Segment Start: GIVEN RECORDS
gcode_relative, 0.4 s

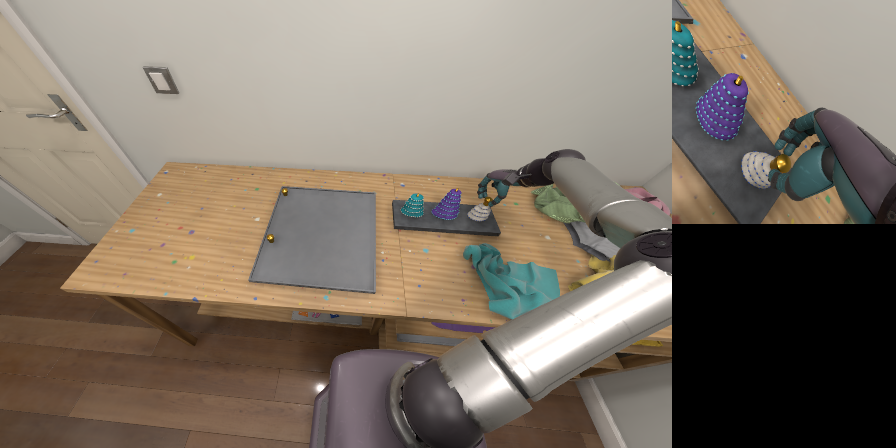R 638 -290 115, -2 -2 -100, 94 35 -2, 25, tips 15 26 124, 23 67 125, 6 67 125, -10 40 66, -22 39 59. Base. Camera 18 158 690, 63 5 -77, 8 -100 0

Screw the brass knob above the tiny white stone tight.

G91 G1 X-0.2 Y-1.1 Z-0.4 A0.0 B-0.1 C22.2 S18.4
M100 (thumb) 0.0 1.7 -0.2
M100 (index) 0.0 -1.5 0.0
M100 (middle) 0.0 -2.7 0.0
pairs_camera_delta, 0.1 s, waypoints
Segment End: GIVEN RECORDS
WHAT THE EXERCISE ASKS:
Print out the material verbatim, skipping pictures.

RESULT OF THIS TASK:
gcode_relative, 0.4 s

R 638 -290 115, -2 -2 -100, 94 35 -2, 25, tips 15 26 124, 23 67 125, 6 67 125, -10 40 66, -22 39 59. Base. Camera 18 158 690, 63 5 -77, 8 -100 0

Screw the brass knob above the tiny white stone tight.

G91 G1 X-0.2 Y-1.1 Z-0.4 A0.0 B-0.1 C22.2 S18.4
M100 (thumb) 0.0 1.7 -0.2
M100 (index) 0.0 -1.5 0.0
M100 (middle) 0.0 -2.7 0.0
pairs_camera_delta, 0.1 s, waypoints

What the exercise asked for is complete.